The x-axis is time, the y-axis is the signal value. "promo" is the
input signal, the paddedAv*'s are the output signals (1 is the
original, 5 is the suggested final filter as described, with 2,3,4
being outputs of other filters I tried en route to 5). Details will be
in the bug.

-- ramki

>
> -- Kirk
>
>
> On 2013-05-09, at 7:56 PM, Srinivas Ramakrishna <ysr1729 at gmail.com> wrote:
>
>> On Thu, May 9, 2013 at 8:09 AM, Jon Masamitsu <jon.masamitsu at oracle.com> wrote:
>>>
>>> On 5/9/13 12:22 AM, Srinivas Ramakrishna wrote:
>> ...
>>>
>>>>
>>>> As regards ParallelGC's adaptive sizing, I have recently found that
>>>> the filter that maintains the estimate
>>>> of the promotion volume (which sereves among other things, as input to
>>>> the decision whether a
>>>> scavenge might fail) produces estimates that are far too perssimistic
>>>> and, in a heap-constrained situation,
>>>> can end up locking the JVM into what appears to be a self-sustaining
>>>> suboptimal state from which
>>>> it will not easily be dislodged.  A smallish tweak to the filter will
>>>> produce much better behaviour.
>>>> I will submit  patch when I have had a chance to test its performance.
>>>
>>>
>>> Ok.

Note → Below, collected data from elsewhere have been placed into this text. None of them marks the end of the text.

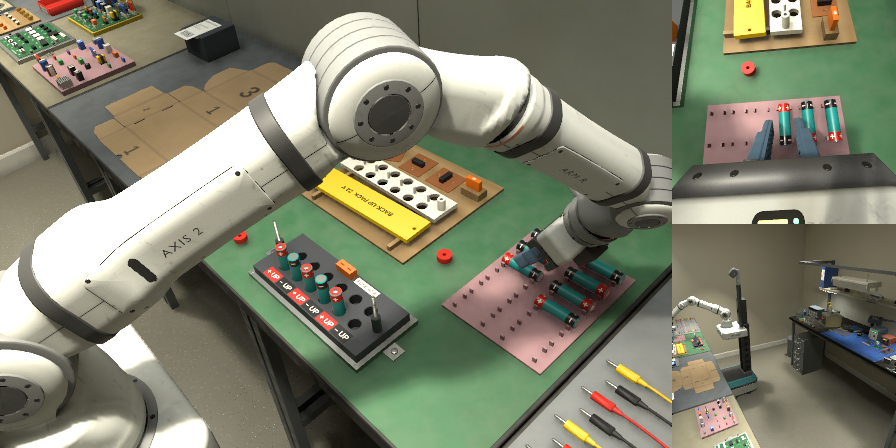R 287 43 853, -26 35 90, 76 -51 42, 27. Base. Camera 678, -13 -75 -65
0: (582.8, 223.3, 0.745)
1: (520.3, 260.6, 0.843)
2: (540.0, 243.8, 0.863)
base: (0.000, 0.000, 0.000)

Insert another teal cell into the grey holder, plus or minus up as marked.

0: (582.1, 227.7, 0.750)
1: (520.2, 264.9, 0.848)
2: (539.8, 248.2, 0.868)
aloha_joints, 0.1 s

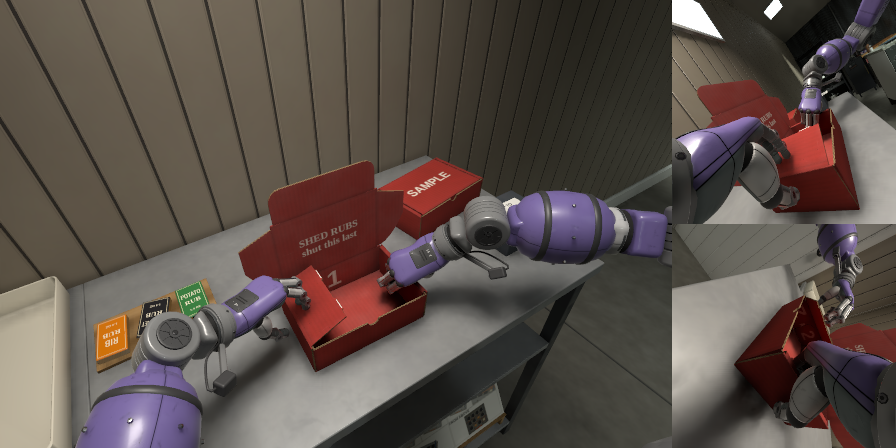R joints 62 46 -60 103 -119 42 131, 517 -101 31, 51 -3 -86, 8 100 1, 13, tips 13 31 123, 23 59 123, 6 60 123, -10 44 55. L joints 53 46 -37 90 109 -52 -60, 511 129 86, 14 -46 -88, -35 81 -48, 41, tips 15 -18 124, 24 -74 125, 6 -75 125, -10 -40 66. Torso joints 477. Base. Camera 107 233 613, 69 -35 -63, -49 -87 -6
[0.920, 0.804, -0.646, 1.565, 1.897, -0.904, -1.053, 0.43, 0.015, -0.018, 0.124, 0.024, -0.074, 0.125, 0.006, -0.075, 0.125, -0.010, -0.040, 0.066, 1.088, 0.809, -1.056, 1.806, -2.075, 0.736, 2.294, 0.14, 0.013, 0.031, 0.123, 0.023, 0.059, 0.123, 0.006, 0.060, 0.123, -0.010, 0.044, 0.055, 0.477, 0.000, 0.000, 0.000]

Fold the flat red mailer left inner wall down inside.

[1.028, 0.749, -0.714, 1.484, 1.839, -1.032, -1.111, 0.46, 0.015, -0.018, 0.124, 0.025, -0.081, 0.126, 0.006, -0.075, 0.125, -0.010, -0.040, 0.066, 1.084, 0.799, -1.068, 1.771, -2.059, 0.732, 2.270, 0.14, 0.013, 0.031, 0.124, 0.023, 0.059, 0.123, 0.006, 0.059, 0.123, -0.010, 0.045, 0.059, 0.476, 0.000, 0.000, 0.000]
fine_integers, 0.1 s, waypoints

You have my attention.  What's the nature of the tweak?
>>
>> :-)
>>
>> The padded promotion average calculation adds absolute deviation
>> estimate to the mean estimate.
>> There are three issues:
>> . the absolute deviation is positive (naturally) even when the
>> deviation is negative (so when promotion volume is declining wrt the
>> prediction), which
>>  increases the padding, which increases the deviation, which .... A
>> fix is to use a deviation of 0 when it's negative (the case above).
>> This reduces
>>  the pessimism in the prediction.
>> . the filter gives much more weightage to historical estimate than to
>> current value. This can be good since it prevents oscillation or
>> over-reaction to
>>  small short-term changes, acting as a low pass filter, but the
>> weightage is so skewed that the reaction becomes extremely sluggish.
>> Tuning the
>>  weightage to favour past and present equally seems to work well (of
>> course this needs to be tested over a range of benchmarks to see if
>> that
>>  value is generally good).
>> . when we get stuck (because of the above two, but mostly because of
>> the first reason) in a back-to-back full gc  state, i think there is
>> no new
>>  promotion estimate telemetry coming into the filter. This leaves the
>> output of the filter locked up in the past. We need to either decay
>> the filter output
>>  at each gc event (major or minor), or better just feed it a
>> promotion volume estimate computed from comparing the old gen sizes
>> before and after
>>  the collection (with a floor at 0).
>>
>> I ran a simulation of a range of filters in excel with the same inputs
>> as the telemetric signal we were getting and plotted the outputs.
>> I need to recheck the data (as my excel skills are less than stellar),
>> but I am attaching a preliminary plot. (I'll make sure to recheck and
>> attach a checked plot to the bug that i am planning to submit once we
>> have done some more testing here with the proposed changes.)
>> The first is a "long-term" plot of the outputs, the second zooms into
>> the first few moments after the spike and its decline.
>>
>> The outputs are a series of changes I made (which i'll explain in the
>> bug that i file) to the filter, showing the effect of each change to
>> the
>> response from the filter.
>>
>> -- ramki
>> <BetterPredictionFilter_time.tiff><BetterPredictionFilter_time_start.tiff>
>